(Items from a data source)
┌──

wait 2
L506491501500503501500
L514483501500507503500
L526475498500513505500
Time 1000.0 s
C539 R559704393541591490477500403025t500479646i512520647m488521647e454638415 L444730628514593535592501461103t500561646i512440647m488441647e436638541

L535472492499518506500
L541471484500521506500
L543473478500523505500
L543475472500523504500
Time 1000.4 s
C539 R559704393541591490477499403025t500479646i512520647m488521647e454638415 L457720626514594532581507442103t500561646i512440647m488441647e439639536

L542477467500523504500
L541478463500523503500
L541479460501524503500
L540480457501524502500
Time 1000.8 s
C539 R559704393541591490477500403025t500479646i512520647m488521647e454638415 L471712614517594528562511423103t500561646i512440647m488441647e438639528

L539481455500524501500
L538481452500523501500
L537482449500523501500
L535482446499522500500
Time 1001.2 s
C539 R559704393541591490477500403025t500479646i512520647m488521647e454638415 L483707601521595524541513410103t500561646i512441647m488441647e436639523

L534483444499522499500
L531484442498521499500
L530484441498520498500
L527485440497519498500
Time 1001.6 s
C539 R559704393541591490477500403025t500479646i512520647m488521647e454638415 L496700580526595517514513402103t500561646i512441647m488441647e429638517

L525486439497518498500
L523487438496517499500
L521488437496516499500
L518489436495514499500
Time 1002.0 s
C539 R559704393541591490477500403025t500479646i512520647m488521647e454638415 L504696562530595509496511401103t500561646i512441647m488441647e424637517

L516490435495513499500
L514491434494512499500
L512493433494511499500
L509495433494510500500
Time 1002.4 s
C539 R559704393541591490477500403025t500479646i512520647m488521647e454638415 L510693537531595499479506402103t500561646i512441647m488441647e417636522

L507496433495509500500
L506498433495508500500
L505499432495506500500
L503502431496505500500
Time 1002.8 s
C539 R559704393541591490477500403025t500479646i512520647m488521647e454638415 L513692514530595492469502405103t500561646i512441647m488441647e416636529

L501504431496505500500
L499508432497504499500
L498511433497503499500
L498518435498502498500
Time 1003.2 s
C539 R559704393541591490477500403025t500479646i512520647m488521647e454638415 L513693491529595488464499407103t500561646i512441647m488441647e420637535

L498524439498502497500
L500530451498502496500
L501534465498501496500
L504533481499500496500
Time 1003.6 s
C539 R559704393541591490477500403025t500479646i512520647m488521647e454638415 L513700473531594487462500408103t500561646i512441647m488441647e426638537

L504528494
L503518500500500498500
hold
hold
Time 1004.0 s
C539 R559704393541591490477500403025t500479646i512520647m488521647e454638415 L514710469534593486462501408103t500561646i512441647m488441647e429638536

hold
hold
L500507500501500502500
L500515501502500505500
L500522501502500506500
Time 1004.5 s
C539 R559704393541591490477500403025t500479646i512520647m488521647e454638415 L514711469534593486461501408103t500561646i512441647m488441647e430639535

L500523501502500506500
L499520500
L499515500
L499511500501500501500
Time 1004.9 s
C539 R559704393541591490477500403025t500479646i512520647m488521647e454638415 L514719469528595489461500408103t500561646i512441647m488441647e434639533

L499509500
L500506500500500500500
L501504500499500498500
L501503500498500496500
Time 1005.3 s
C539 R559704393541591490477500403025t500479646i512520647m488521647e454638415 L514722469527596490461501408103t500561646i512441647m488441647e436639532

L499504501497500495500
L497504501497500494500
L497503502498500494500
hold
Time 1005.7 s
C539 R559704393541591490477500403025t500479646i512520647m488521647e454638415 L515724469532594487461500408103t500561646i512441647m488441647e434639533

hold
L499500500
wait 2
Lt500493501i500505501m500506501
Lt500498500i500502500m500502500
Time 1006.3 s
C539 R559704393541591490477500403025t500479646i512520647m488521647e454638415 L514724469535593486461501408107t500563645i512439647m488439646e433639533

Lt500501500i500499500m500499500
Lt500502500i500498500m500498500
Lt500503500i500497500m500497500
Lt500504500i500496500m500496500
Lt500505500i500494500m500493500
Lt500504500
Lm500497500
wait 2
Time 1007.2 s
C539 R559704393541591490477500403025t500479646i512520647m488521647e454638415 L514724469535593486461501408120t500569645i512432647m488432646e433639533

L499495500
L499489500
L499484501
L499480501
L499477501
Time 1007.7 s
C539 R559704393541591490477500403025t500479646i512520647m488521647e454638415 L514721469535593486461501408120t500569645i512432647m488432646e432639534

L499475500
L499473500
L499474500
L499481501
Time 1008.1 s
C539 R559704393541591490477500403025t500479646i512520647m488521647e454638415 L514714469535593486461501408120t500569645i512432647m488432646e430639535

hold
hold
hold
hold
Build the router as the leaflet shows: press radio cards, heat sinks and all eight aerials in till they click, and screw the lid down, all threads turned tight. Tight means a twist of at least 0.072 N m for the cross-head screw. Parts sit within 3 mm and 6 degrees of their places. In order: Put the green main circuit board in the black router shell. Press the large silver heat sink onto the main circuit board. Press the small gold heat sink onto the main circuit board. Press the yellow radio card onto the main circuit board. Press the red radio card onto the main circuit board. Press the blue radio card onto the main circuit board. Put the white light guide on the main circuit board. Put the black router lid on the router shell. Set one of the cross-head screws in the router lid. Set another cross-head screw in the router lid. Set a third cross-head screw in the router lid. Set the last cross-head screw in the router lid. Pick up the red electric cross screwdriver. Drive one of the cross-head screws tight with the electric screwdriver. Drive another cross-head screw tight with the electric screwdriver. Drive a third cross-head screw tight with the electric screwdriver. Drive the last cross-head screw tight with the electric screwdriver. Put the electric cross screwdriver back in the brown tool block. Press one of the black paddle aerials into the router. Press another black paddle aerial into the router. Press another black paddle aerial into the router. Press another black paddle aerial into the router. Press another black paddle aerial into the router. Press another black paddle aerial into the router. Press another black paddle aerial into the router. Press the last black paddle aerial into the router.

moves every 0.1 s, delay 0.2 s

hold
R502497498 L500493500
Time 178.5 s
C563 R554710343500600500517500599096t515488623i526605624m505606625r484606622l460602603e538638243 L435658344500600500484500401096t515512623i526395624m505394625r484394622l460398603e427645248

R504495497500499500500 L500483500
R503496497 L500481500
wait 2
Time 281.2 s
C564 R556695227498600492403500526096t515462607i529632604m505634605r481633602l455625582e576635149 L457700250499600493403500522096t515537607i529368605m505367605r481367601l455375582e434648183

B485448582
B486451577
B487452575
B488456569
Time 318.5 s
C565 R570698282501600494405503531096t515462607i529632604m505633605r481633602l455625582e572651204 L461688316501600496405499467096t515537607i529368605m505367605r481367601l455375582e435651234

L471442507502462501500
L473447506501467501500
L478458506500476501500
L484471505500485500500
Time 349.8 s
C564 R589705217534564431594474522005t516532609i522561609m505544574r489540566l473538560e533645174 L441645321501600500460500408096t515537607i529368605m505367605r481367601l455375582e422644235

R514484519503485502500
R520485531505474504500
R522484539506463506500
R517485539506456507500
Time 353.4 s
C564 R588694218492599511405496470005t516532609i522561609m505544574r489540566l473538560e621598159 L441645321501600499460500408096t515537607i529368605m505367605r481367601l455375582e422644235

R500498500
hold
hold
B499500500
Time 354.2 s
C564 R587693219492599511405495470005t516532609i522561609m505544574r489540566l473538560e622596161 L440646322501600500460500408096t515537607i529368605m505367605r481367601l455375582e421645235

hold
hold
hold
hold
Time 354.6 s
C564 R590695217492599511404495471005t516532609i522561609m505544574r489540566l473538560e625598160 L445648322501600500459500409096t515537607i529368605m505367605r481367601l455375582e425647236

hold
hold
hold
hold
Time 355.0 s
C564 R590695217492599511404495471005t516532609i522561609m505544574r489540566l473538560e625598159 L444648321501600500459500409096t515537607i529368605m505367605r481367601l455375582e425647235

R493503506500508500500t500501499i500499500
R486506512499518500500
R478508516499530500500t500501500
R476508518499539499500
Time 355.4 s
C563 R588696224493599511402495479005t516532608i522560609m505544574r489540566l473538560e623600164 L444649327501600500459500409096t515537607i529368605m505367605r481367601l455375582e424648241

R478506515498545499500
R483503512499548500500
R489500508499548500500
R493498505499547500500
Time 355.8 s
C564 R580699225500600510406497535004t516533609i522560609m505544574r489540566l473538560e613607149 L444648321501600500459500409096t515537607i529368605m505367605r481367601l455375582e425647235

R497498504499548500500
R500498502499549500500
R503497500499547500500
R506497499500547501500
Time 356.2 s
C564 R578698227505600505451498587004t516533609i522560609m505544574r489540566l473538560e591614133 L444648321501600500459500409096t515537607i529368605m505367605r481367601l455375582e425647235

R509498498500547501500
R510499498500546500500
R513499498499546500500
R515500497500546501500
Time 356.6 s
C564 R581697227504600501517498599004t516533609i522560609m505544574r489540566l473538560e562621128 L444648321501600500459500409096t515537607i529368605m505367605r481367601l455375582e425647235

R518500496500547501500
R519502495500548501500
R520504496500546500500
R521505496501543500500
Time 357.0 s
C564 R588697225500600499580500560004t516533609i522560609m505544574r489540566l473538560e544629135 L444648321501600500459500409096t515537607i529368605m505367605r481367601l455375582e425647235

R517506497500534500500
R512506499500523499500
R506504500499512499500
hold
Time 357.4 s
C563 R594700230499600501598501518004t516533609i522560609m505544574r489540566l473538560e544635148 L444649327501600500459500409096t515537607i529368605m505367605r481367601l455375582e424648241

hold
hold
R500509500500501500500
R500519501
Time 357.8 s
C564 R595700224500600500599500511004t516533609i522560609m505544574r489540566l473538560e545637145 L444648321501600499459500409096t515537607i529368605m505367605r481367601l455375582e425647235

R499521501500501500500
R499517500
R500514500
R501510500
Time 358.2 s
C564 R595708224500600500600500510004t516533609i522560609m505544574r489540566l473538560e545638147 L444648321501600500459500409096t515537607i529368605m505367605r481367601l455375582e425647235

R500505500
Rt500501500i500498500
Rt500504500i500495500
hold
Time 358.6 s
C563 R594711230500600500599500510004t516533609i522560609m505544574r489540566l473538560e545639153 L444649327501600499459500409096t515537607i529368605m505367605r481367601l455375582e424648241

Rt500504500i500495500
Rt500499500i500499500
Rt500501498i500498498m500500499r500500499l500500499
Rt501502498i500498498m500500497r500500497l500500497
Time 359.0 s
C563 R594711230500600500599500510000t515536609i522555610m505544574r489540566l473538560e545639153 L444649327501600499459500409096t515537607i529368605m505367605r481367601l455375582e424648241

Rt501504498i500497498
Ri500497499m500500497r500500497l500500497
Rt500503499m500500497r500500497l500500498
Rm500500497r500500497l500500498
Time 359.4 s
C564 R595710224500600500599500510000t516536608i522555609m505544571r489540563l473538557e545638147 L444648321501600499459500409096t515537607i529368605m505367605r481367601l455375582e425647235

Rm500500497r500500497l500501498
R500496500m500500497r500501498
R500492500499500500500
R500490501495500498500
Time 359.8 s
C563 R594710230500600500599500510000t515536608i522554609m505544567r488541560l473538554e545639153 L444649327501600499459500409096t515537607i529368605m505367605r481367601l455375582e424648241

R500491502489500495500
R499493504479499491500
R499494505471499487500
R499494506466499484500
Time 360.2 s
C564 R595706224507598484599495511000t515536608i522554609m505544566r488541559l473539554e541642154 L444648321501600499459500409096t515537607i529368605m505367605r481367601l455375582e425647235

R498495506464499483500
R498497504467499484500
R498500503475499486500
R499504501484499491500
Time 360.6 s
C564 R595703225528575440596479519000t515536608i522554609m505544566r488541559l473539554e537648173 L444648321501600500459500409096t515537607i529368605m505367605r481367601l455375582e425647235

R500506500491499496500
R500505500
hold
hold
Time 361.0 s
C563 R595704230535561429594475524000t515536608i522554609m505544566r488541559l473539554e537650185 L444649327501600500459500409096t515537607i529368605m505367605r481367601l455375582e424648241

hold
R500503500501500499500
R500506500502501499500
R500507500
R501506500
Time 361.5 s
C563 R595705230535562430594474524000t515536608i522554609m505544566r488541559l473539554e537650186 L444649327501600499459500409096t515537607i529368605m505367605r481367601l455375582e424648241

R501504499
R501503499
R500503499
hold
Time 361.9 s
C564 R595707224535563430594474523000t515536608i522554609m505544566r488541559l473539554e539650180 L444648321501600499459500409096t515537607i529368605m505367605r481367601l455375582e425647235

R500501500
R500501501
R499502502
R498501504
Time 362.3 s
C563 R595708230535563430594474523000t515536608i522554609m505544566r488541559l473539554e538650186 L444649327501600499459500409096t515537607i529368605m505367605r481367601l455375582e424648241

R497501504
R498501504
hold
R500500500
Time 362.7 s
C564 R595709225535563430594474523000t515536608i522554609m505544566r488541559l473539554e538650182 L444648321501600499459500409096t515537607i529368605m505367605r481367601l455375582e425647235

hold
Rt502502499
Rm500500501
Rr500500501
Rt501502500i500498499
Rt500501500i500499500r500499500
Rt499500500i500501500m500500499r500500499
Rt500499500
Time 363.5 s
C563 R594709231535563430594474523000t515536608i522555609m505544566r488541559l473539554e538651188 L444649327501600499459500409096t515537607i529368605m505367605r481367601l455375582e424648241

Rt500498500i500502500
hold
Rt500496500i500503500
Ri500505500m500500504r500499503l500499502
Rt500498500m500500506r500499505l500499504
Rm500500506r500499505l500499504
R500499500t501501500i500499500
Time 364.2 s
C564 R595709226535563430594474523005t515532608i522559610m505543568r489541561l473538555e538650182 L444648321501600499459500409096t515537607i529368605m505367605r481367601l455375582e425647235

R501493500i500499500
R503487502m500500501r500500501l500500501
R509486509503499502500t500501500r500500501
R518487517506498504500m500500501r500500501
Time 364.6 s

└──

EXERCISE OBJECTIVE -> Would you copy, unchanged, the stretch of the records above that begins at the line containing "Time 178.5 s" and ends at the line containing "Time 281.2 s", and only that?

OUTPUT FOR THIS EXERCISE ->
Time 178.5 s
C563 R554710343500600500517500599096t515488623i526605624m505606625r484606622l460602603e538638243 L435658344500600500484500401096t515512623i526395624m505394625r484394622l460398603e427645248

R504495497500499500500 L500483500
R503496497 L500481500
wait 2
Time 281.2 s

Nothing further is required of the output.